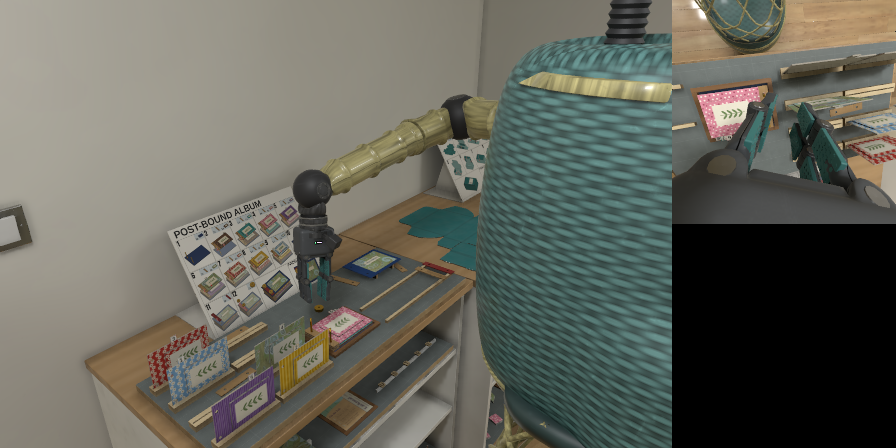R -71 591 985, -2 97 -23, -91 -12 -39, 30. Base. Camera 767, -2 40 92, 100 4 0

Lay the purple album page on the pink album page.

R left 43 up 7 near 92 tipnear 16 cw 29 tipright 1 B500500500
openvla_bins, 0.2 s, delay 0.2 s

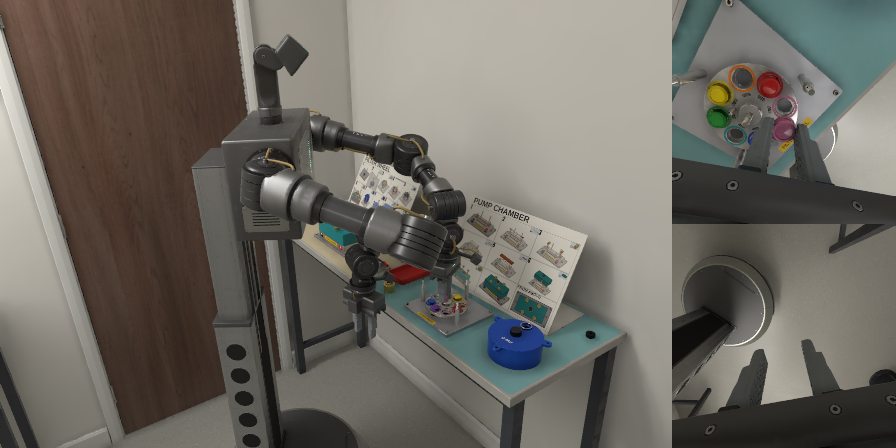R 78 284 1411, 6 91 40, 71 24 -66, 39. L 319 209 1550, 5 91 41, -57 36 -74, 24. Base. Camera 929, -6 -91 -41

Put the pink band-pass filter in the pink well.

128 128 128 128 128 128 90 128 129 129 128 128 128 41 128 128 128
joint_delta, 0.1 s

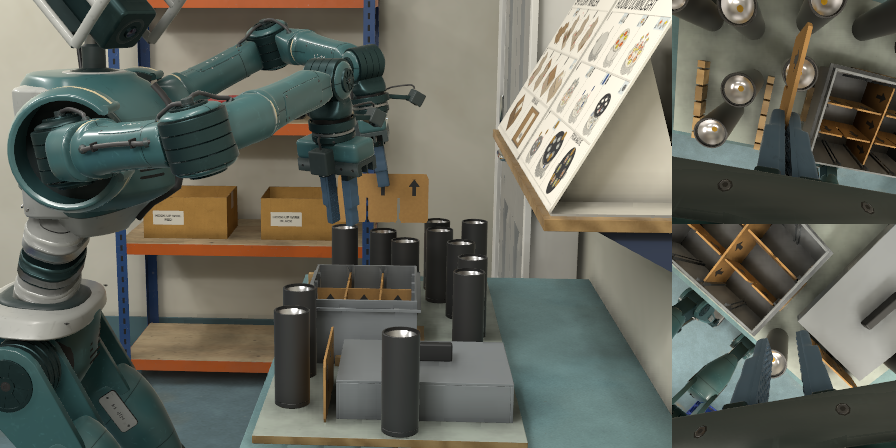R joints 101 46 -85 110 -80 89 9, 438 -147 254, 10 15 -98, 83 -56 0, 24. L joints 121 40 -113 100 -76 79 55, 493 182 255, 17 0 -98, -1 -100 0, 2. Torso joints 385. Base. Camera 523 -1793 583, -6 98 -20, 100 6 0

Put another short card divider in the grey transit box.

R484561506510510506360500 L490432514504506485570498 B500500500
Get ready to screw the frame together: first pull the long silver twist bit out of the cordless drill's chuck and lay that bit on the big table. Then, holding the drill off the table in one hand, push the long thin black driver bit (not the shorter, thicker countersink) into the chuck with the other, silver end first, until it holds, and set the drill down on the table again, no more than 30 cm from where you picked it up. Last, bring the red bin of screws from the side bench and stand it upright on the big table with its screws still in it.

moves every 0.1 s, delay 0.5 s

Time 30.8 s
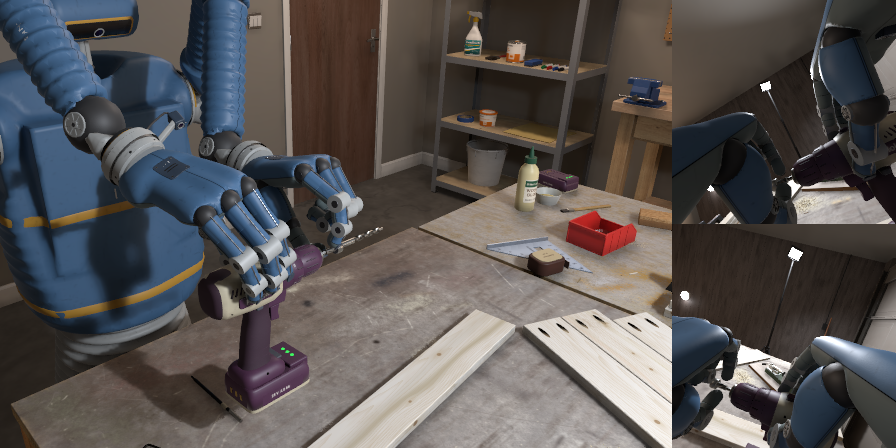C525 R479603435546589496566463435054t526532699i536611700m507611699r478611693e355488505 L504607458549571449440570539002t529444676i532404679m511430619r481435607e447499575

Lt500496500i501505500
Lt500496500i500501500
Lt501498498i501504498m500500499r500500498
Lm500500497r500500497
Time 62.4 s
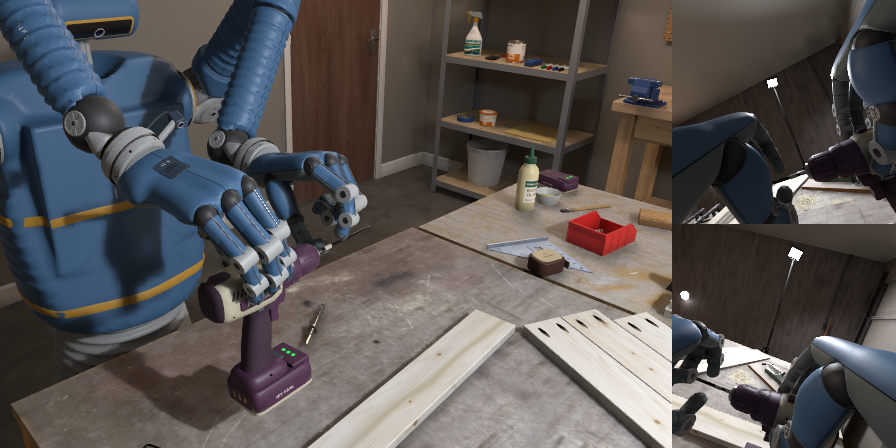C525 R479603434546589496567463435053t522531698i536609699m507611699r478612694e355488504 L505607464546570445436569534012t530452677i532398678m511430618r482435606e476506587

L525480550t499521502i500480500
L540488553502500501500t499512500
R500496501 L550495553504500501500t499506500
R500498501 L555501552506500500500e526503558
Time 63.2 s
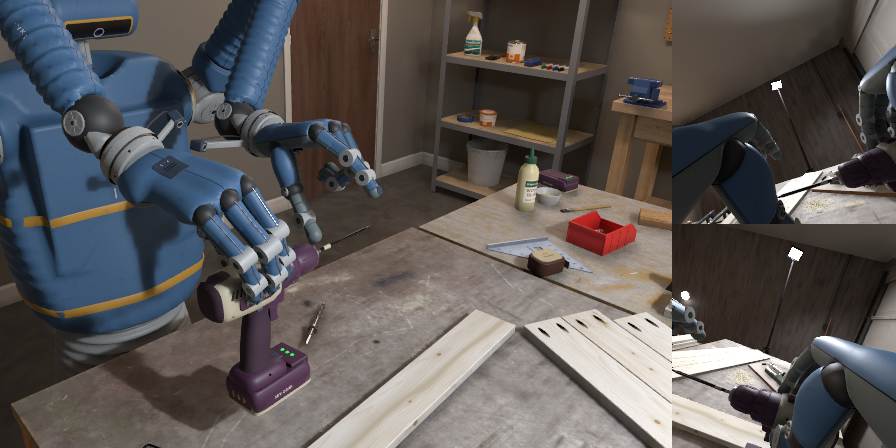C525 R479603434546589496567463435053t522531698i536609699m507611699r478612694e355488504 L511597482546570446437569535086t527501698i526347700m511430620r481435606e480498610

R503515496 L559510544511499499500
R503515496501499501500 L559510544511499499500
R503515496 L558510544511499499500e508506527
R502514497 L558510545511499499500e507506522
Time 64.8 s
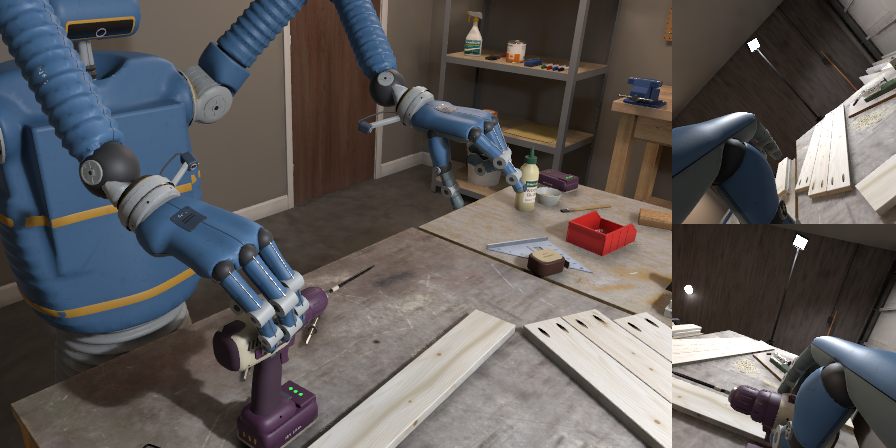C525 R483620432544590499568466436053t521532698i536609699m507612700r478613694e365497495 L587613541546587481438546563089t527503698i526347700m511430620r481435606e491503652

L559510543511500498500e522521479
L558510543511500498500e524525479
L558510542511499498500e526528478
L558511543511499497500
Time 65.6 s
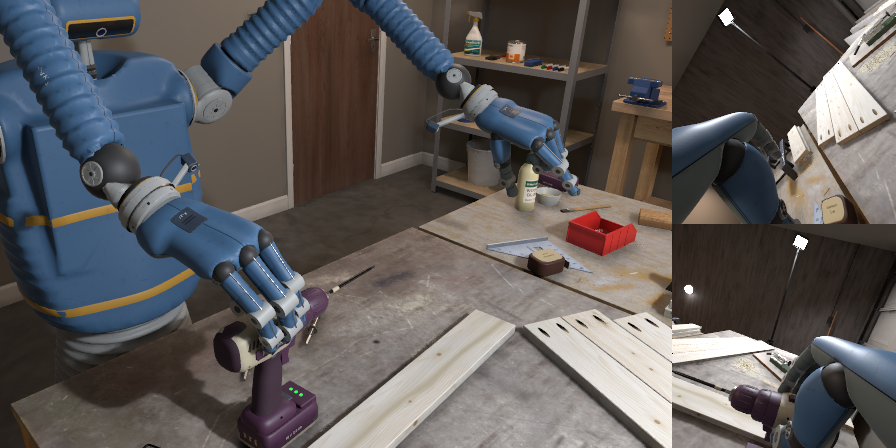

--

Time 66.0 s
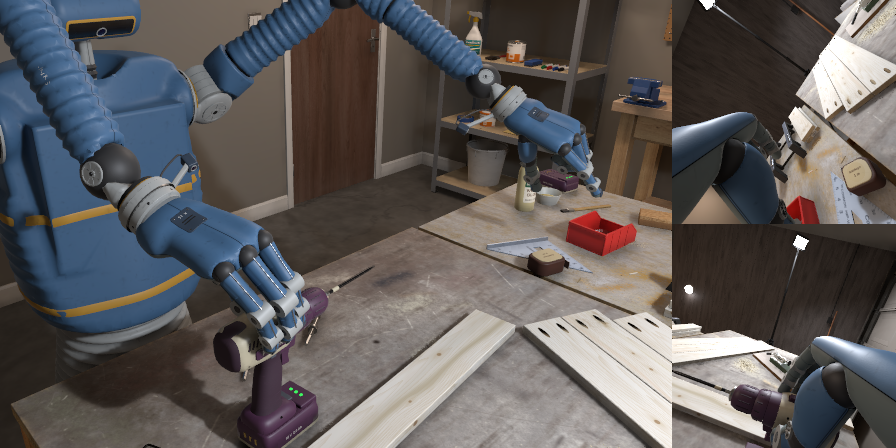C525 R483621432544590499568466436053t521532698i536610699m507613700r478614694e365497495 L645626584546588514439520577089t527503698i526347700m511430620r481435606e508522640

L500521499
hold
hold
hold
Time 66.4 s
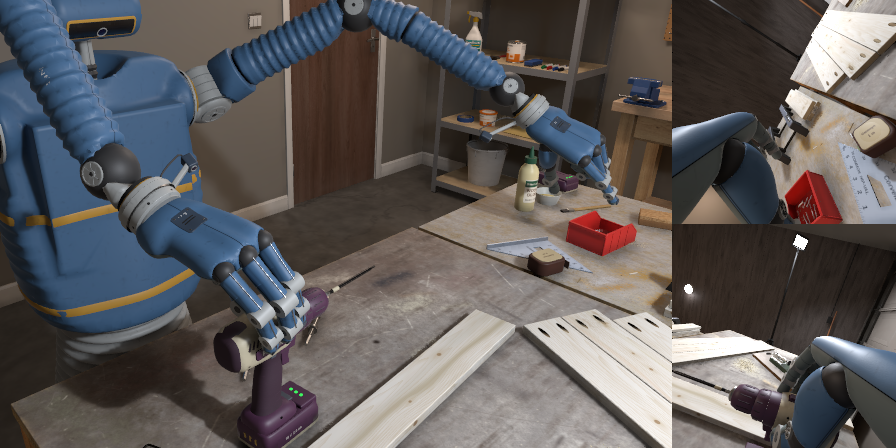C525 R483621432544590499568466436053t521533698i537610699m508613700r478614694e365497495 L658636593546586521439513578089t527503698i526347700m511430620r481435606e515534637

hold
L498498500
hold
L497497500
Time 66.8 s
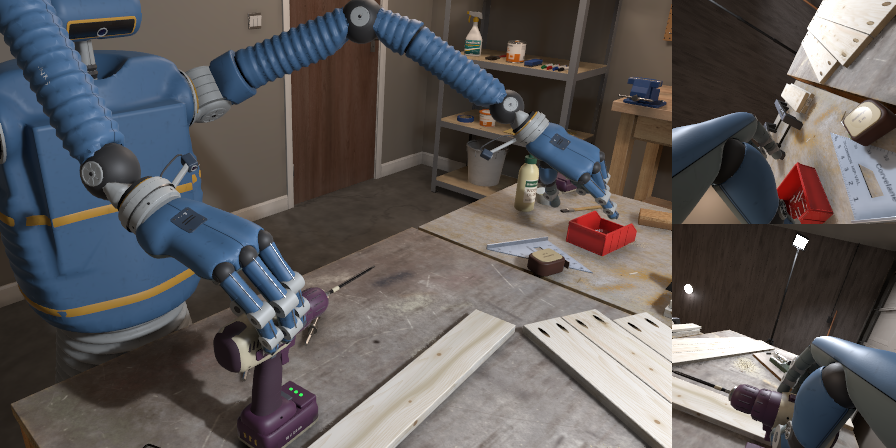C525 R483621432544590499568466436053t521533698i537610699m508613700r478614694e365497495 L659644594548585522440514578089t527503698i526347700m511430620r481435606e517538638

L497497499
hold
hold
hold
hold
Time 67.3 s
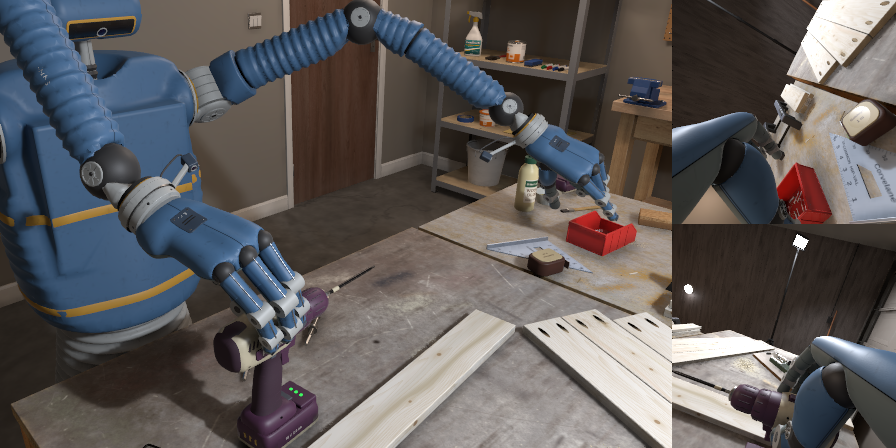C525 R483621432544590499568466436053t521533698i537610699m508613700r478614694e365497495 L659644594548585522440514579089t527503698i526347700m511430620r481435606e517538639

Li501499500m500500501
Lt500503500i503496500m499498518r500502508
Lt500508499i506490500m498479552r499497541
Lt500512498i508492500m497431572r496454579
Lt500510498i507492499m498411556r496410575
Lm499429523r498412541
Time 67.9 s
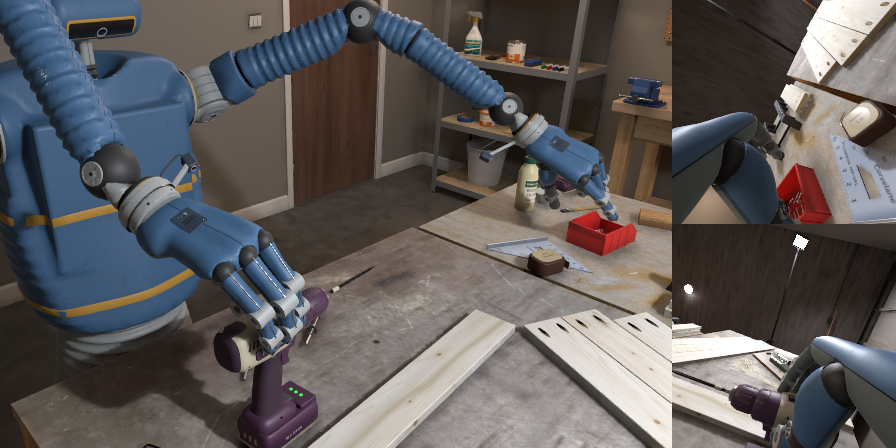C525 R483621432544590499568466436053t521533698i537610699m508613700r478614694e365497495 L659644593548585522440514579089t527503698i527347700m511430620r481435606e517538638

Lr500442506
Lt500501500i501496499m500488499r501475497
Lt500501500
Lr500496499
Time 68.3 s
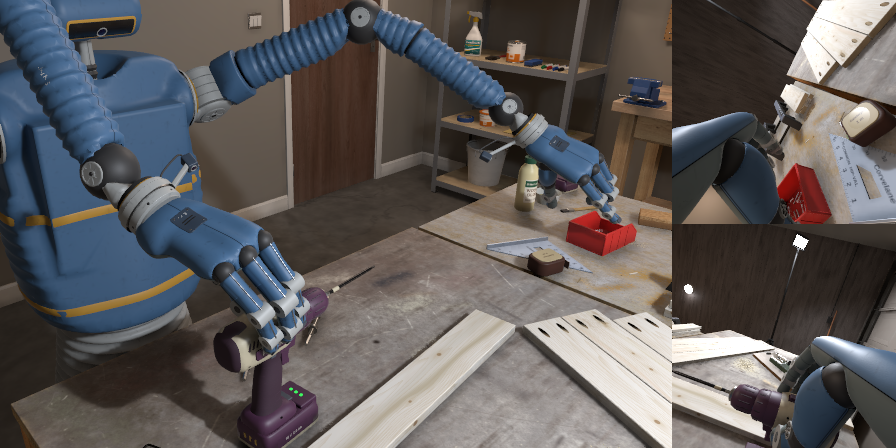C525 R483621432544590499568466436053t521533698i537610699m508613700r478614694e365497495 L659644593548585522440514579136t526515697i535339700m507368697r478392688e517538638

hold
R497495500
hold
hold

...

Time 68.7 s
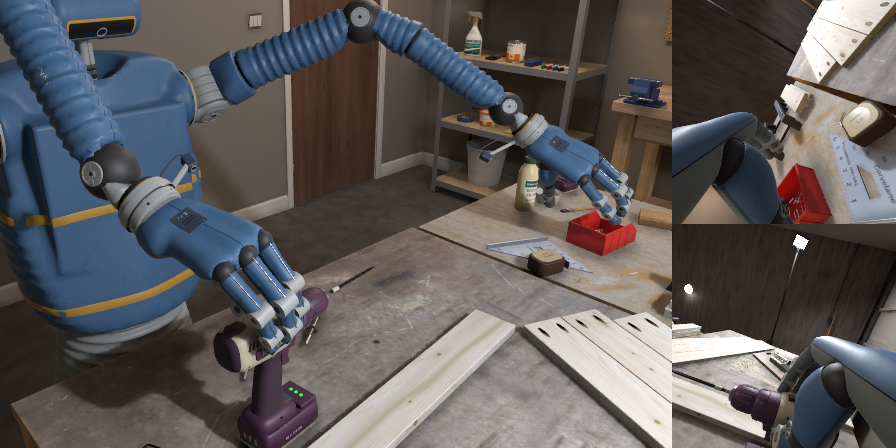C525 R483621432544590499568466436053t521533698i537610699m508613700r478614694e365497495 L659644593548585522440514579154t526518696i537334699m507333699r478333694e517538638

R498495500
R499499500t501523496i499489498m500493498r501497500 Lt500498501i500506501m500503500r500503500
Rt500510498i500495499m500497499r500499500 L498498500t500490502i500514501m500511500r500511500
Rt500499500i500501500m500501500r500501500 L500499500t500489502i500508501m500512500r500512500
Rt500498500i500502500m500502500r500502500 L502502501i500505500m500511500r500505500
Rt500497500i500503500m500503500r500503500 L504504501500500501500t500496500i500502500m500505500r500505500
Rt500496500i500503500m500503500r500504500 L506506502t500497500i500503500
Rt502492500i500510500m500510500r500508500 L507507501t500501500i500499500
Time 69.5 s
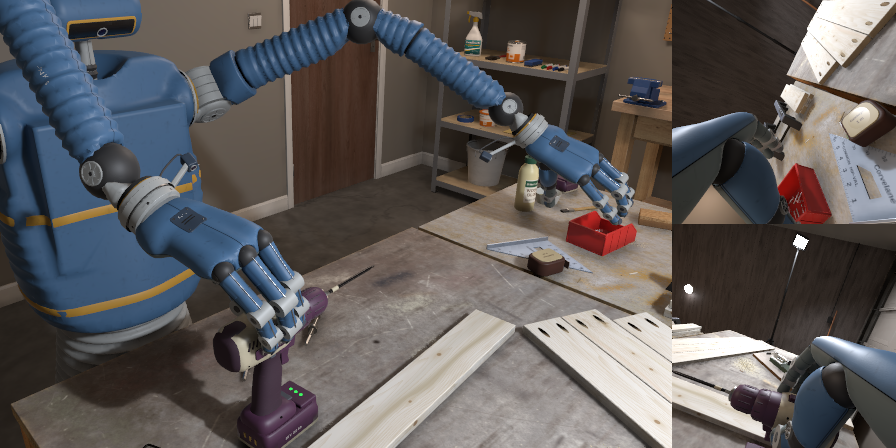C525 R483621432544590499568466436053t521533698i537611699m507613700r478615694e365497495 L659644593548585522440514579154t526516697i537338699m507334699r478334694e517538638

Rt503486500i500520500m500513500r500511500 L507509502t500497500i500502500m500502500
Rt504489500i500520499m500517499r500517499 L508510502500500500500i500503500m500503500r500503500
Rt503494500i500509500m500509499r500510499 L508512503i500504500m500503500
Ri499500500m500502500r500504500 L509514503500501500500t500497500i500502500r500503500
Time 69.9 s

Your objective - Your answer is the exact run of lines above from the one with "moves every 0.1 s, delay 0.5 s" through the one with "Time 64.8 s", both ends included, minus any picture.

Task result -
moves every 0.1 s, delay 0.5 s

Time 30.8 s
C525 R479603435546589496566463435054t526532699i536611700m507611699r478611693e355488505 L504607458549571449440570539002t529444676i532404679m511430619r481435607e447499575

Lt500496500i501505500
Lt500496500i500501500
Lt501498498i501504498m500500499r500500498
Lm500500497r500500497
Time 62.4 s
C525 R479603434546589496567463435053t522531698i536609699m507611699r478612694e355488504 L505607464546570445436569534012t530452677i532398678m511430618r482435606e476506587

L525480550t499521502i500480500
L540488553502500501500t499512500
R500496501 L550495553504500501500t499506500
R500498501 L555501552506500500500e526503558
Time 63.2 s
C525 R479603434546589496567463435053t522531698i536609699m507611699r478612694e355488504 L511597482546570446437569535086t527501698i526347700m511430620r481435606e480498610

R503515496 L559510544511499499500
R503515496501499501500 L559510544511499499500
R503515496 L558510544511499499500e508506527
R502514497 L558510545511499499500e507506522
Time 64.8 s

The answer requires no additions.